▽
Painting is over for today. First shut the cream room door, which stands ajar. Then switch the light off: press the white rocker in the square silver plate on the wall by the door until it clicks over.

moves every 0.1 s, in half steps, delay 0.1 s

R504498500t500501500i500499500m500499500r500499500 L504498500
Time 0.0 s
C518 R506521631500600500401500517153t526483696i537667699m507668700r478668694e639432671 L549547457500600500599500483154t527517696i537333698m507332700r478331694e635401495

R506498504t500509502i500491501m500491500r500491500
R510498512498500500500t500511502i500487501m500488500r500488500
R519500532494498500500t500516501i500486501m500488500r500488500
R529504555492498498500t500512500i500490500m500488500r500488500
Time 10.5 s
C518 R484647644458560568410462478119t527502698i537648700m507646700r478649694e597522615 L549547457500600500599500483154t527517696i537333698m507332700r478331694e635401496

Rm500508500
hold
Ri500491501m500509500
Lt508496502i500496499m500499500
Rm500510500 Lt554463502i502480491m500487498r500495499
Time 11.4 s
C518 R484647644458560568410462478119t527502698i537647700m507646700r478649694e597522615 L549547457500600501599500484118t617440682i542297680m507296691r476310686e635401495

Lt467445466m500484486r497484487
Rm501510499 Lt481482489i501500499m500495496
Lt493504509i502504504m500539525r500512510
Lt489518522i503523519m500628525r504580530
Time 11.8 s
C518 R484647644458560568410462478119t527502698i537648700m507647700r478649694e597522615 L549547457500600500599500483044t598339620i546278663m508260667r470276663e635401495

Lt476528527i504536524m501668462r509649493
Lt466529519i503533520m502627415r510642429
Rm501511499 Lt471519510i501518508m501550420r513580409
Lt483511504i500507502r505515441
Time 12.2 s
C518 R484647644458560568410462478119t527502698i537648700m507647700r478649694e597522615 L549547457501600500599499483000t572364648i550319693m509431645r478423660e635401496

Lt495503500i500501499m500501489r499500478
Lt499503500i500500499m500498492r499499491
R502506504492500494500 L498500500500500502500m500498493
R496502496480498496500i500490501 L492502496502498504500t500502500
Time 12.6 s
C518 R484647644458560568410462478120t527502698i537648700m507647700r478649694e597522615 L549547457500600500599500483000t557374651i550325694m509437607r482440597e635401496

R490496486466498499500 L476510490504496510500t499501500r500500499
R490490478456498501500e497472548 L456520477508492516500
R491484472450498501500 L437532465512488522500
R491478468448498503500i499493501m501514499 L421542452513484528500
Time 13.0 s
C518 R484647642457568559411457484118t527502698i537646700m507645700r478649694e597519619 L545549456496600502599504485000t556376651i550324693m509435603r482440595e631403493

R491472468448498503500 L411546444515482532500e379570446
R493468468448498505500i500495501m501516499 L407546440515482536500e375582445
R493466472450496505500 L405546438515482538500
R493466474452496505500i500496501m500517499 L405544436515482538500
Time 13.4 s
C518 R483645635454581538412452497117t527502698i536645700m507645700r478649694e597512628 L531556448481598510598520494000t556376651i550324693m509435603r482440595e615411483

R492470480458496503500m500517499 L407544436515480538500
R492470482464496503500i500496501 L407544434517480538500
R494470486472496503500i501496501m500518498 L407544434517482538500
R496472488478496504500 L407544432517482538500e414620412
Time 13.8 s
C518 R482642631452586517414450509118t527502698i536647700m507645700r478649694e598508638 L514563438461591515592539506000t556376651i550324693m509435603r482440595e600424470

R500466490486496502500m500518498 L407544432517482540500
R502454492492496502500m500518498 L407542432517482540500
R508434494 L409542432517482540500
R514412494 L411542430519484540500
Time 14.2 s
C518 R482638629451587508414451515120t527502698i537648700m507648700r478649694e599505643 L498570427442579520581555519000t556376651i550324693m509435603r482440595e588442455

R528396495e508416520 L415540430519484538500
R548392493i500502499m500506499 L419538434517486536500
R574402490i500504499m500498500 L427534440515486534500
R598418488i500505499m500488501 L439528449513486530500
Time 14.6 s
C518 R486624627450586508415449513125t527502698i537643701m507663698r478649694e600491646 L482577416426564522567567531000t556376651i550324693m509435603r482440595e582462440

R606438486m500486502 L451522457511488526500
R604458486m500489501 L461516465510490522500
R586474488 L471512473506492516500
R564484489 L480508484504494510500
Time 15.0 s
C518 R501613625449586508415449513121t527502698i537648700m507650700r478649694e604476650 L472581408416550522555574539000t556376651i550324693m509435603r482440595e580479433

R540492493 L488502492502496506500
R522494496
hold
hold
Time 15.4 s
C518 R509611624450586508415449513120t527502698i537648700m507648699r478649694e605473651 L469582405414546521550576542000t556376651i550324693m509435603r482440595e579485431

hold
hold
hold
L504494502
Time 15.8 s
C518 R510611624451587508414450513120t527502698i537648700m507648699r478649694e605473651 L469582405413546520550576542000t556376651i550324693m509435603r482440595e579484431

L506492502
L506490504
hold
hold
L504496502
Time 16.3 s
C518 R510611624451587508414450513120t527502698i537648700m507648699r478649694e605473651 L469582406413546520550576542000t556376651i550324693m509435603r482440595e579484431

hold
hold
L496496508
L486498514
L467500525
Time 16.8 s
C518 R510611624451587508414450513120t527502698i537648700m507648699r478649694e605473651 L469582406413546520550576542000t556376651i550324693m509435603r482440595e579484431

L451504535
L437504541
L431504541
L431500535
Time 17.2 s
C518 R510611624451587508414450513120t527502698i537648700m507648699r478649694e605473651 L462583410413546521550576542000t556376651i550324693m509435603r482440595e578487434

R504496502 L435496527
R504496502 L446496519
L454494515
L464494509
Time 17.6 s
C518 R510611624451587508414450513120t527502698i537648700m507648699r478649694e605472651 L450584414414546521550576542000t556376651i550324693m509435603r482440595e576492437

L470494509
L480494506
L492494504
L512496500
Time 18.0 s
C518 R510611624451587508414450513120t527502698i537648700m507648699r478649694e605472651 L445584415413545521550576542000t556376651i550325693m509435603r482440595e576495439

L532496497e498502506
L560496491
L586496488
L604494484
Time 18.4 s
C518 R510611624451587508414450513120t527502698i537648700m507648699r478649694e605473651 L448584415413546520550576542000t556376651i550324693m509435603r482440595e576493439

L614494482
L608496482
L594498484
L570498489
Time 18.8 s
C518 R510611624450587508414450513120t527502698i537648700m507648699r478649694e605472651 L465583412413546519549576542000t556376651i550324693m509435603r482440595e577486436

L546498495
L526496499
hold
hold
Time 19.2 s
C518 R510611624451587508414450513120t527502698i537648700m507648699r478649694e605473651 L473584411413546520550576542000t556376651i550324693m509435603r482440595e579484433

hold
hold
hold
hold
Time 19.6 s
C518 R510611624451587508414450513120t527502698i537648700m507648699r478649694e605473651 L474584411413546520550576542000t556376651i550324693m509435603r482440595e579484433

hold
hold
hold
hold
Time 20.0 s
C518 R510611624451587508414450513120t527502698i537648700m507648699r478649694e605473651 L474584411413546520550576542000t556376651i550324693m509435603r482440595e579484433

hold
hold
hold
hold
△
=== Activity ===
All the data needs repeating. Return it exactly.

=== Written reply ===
Painting is over for today. First shut the cream room door, which stands ajar. Then switch the light off: press the white rocker in the square silver plate on the wall by the door until it clicks over.

moves every 0.1 s, in half steps, delay 0.1 s

R504498500t500501500i500499500m500499500r500499500 L504498500
Time 0.0 s
C518 R506521631500600500401500517153t526483696i537667699m507668700r478668694e639432671 L549547457500600500599500483154t527517696i537333698m507332700r478331694e635401495

R506498504t500509502i500491501m500491500r500491500
R510498512498500500500t500511502i500487501m500488500r500488500
R519500532494498500500t500516501i500486501m500488500r500488500
R529504555492498498500t500512500i500490500m500488500r500488500
Time 10.5 s
C518 R484647644458560568410462478119t527502698i537648700m507646700r478649694e597522615 L549547457500600500599500483154t527517696i537333698m507332700r478331694e635401496

Rm500508500
hold
Ri500491501m500509500
Lt508496502i500496499m500499500
Rm500510500 Lt554463502i502480491m500487498r500495499
Time 11.4 s
C518 R484647644458560568410462478119t527502698i537647700m507646700r478649694e597522615 L549547457500600501599500484118t617440682i542297680m507296691r476310686e635401495

Lt467445466m500484486r497484487
Rm501510499 Lt481482489i501500499m500495496
Lt493504509i502504504m500539525r500512510
Lt489518522i503523519m500628525r504580530
Time 11.8 s
C518 R484647644458560568410462478119t527502698i537648700m507647700r478649694e597522615 L549547457500600500599500483044t598339620i546278663m508260667r470276663e635401495

Lt476528527i504536524m501668462r509649493
Lt466529519i503533520m502627415r510642429
Rm501511499 Lt471519510i501518508m501550420r513580409
Lt483511504i500507502r505515441
Time 12.2 s
C518 R484647644458560568410462478119t527502698i537648700m507647700r478649694e597522615 L549547457501600500599499483000t572364648i550319693m509431645r478423660e635401496

Lt495503500i500501499m500501489r499500478
Lt499503500i500500499m500498492r499499491
R502506504492500494500 L498500500500500502500m500498493
R496502496480498496500i500490501 L492502496502498504500t500502500
Time 12.6 s
C518 R484647644458560568410462478120t527502698i537648700m507647700r478649694e597522615 L549547457500600500599500483000t557374651i550325694m509437607r482440597e635401496

R490496486466498499500 L476510490504496510500t499501500r500500499
R490490478456498501500e497472548 L456520477508492516500
R491484472450498501500 L437532465512488522500
R491478468448498503500i499493501m501514499 L421542452513484528500
Time 13.0 s
C518 R484647642457568559411457484118t527502698i537646700m507645700r478649694e597519619 L545549456496600502599504485000t556376651i550324693m509435603r482440595e631403493

R491472468448498503500 L411546444515482532500e379570446
R493468468448498505500i500495501m501516499 L407546440515482536500e375582445
R493466472450496505500 L405546438515482538500
R493466474452496505500i500496501m500517499 L405544436515482538500
Time 13.4 s
C518 R483645635454581538412452497117t527502698i536645700m507645700r478649694e597512628 L531556448481598510598520494000t556376651i550324693m509435603r482440595e615411483

R492470480458496503500m500517499 L407544436515480538500
R492470482464496503500i500496501 L407544434517480538500
R494470486472496503500i501496501m500518498 L407544434517482538500
R496472488478496504500 L407544432517482538500e414620412
Time 13.8 s
C518 R482642631452586517414450509118t527502698i536647700m507645700r478649694e598508638 L514563438461591515592539506000t556376651i550324693m509435603r482440595e600424470

R500466490486496502500m500518498 L407544432517482540500
R502454492492496502500m500518498 L407542432517482540500
R508434494 L409542432517482540500
R514412494 L411542430519484540500
Time 14.2 s
C518 R482638629451587508414451515120t527502698i537648700m507648700r478649694e599505643 L498570427442579520581555519000t556376651i550324693m509435603r482440595e588442455

R528396495e508416520 L415540430519484538500
R548392493i500502499m500506499 L419538434517486536500
R574402490i500504499m500498500 L427534440515486534500
R598418488i500505499m500488501 L439528449513486530500
Time 14.6 s
C518 R486624627450586508415449513125t527502698i537643701m507663698r478649694e600491646 L482577416426564522567567531000t556376651i550324693m509435603r482440595e582462440

R606438486m500486502 L451522457511488526500
R604458486m500489501 L461516465510490522500
R586474488 L471512473506492516500
R564484489 L480508484504494510500
Time 15.0 s
C518 R501613625449586508415449513121t527502698i537648700m507650700r478649694e604476650 L472581408416550522555574539000t556376651i550324693m509435603r482440595e580479433

R540492493 L488502492502496506500
R522494496
hold
hold
Time 15.4 s
C518 R509611624450586508415449513120t527502698i537648700m507648699r478649694e605473651 L469582405414546521550576542000t556376651i550324693m509435603r482440595e579485431

hold
hold
hold
L504494502
Time 15.8 s
C518 R510611624451587508414450513120t527502698i537648700m507648699r478649694e605473651 L469582405413546520550576542000t556376651i550324693m509435603r482440595e579484431

L506492502
L506490504
hold
hold
L504496502
Time 16.3 s
C518 R510611624451587508414450513120t527502698i537648700m507648699r478649694e605473651 L469582406413546520550576542000t556376651i550324693m509435603r482440595e579484431

hold
hold
L496496508
L486498514
L467500525
Time 16.8 s
C518 R510611624451587508414450513120t527502698i537648700m507648699r478649694e605473651 L469582406413546520550576542000t556376651i550324693m509435603r482440595e579484431

L451504535
L437504541
L431504541
L431500535
Time 17.2 s
C518 R510611624451587508414450513120t527502698i537648700m507648699r478649694e605473651 L462583410413546521550576542000t556376651i550324693m509435603r482440595e578487434

R504496502 L435496527
R504496502 L446496519
L454494515
L464494509
Time 17.6 s
C518 R510611624451587508414450513120t527502698i537648700m507648699r478649694e605472651 L450584414414546521550576542000t556376651i550324693m509435603r482440595e576492437

L470494509
L480494506
L492494504
L512496500
Time 18.0 s
C518 R510611624451587508414450513120t527502698i537648700m507648699r478649694e605472651 L445584415413545521550576542000t556376651i550325693m509435603r482440595e576495439

L532496497e498502506
L560496491
L586496488
L604494484
Time 18.4 s
C518 R510611624451587508414450513120t527502698i537648700m507648699r478649694e605473651 L448584415413546520550576542000t556376651i550324693m509435603r482440595e576493439

L614494482
L608496482
L594498484
L570498489
Time 18.8 s
C518 R510611624450587508414450513120t527502698i537648700m507648699r478649694e605472651 L465583412413546519549576542000t556376651i550324693m509435603r482440595e577486436

L546498495
L526496499
hold
hold
Time 19.2 s
C518 R510611624451587508414450513120t527502698i537648700m507648699r478649694e605473651 L473584411413546520550576542000t556376651i550324693m509435603r482440595e579484433

hold
hold
hold
hold
Time 19.6 s
C518 R510611624451587508414450513120t527502698i537648700m507648699r478649694e605473651 L474584411413546520550576542000t556376651i550324693m509435603r482440595e579484433

hold
hold
hold
hold
Time 20.0 s
C518 R510611624451587508414450513120t527502698i537648700m507648699r478649694e605473651 L474584411413546520550576542000t556376651i550324693m509435603r482440595e579484433

hold
hold
hold
hold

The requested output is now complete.